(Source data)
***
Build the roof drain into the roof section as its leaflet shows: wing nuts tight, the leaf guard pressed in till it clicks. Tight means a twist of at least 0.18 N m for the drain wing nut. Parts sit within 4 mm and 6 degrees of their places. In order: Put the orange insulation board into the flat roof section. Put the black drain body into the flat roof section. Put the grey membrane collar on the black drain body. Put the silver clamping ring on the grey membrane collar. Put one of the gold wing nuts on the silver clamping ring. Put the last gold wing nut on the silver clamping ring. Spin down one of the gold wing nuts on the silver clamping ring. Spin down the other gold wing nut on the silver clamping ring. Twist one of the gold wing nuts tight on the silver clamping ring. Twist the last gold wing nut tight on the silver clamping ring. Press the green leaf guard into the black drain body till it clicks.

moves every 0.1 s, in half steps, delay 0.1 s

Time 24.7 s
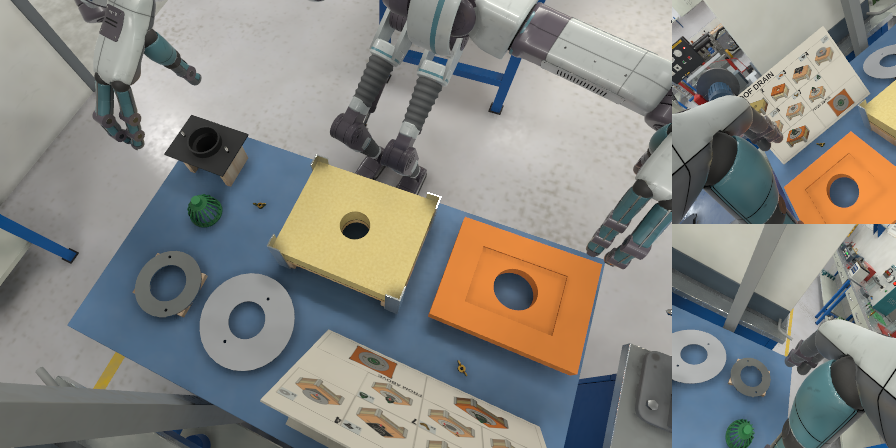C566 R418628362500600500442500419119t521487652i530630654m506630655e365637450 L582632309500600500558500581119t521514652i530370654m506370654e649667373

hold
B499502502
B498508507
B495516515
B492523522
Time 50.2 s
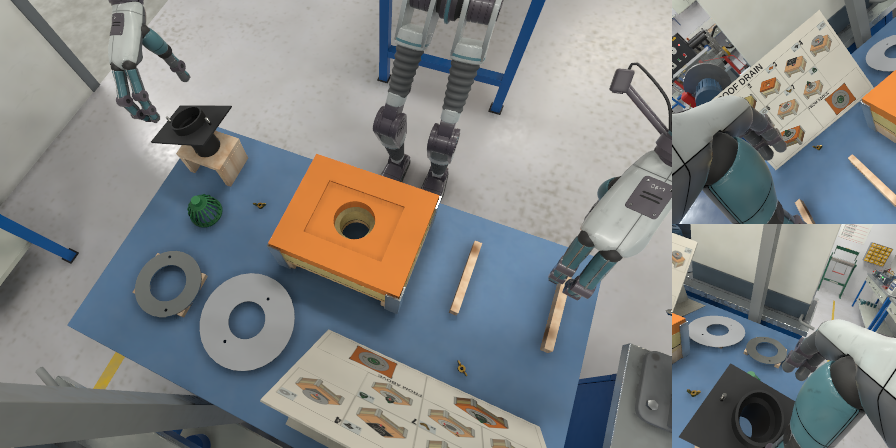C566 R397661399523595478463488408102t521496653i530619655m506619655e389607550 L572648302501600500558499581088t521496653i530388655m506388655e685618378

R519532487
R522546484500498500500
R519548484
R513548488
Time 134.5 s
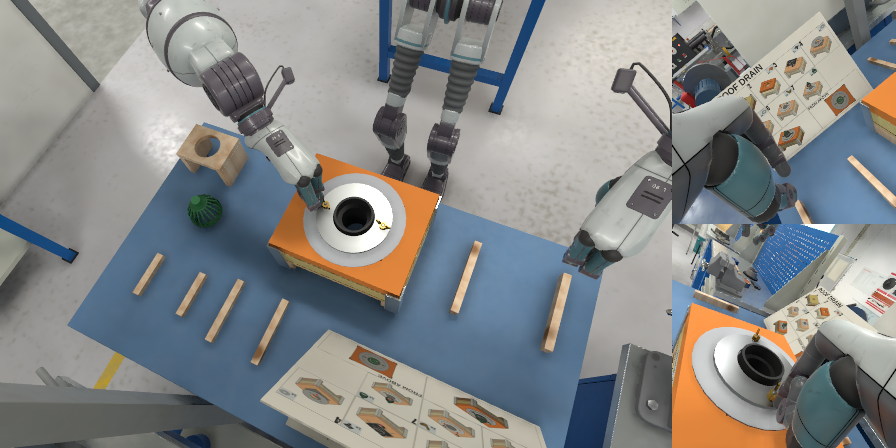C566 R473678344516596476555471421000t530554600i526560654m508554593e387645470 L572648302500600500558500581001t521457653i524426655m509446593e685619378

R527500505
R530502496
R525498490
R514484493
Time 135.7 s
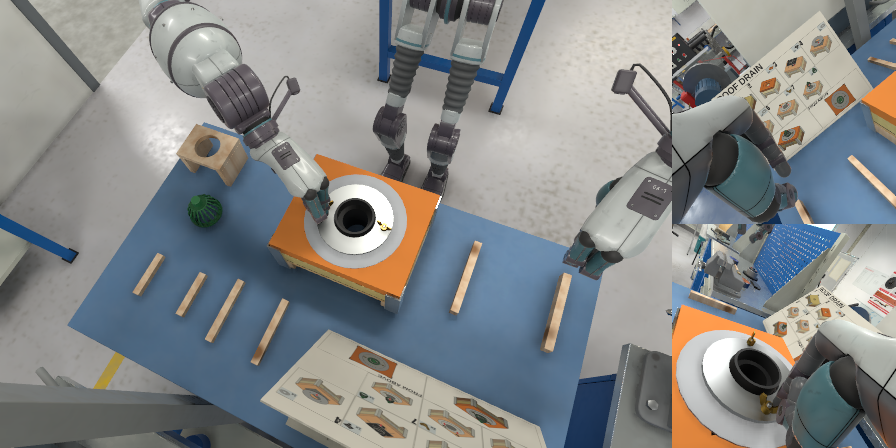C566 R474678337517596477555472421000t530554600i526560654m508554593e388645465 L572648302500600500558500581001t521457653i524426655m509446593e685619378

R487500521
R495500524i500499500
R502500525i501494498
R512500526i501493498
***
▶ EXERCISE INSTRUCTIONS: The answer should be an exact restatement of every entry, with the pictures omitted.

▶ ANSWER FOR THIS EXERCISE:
Build the roof drain into the roof section as its leaflet shows: wing nuts tight, the leaf guard pressed in till it clicks. Tight means a twist of at least 0.18 N m for the drain wing nut. Parts sit within 4 mm and 6 degrees of their places. In order: Put the orange insulation board into the flat roof section. Put the black drain body into the flat roof section. Put the grey membrane collar on the black drain body. Put the silver clamping ring on the grey membrane collar. Put one of the gold wing nuts on the silver clamping ring. Put the last gold wing nut on the silver clamping ring. Spin down one of the gold wing nuts on the silver clamping ring. Spin down the other gold wing nut on the silver clamping ring. Twist one of the gold wing nuts tight on the silver clamping ring. Twist the last gold wing nut tight on the silver clamping ring. Press the green leaf guard into the black drain body till it clicks.

moves every 0.1 s, in half steps, delay 0.1 s

Time 24.7 s
C566 R418628362500600500442500419119t521487652i530630654m506630655e365637450 L582632309500600500558500581119t521514652i530370654m506370654e649667373

hold
B499502502
B498508507
B495516515
B492523522
Time 50.2 s
C566 R397661399523595478463488408102t521496653i530619655m506619655e389607550 L572648302501600500558499581088t521496653i530388655m506388655e685618378

R519532487
R522546484500498500500
R519548484
R513548488
Time 134.5 s
C566 R473678344516596476555471421000t530554600i526560654m508554593e387645470 L572648302500600500558500581001t521457653i524426655m509446593e685619378

R527500505
R530502496
R525498490
R514484493
Time 135.7 s
C566 R474678337517596477555472421000t530554600i526560654m508554593e388645465 L572648302500600500558500581001t521457653i524426655m509446593e685619378

R487500521
R495500524i500499500
R502500525i501494498
R512500526i501493498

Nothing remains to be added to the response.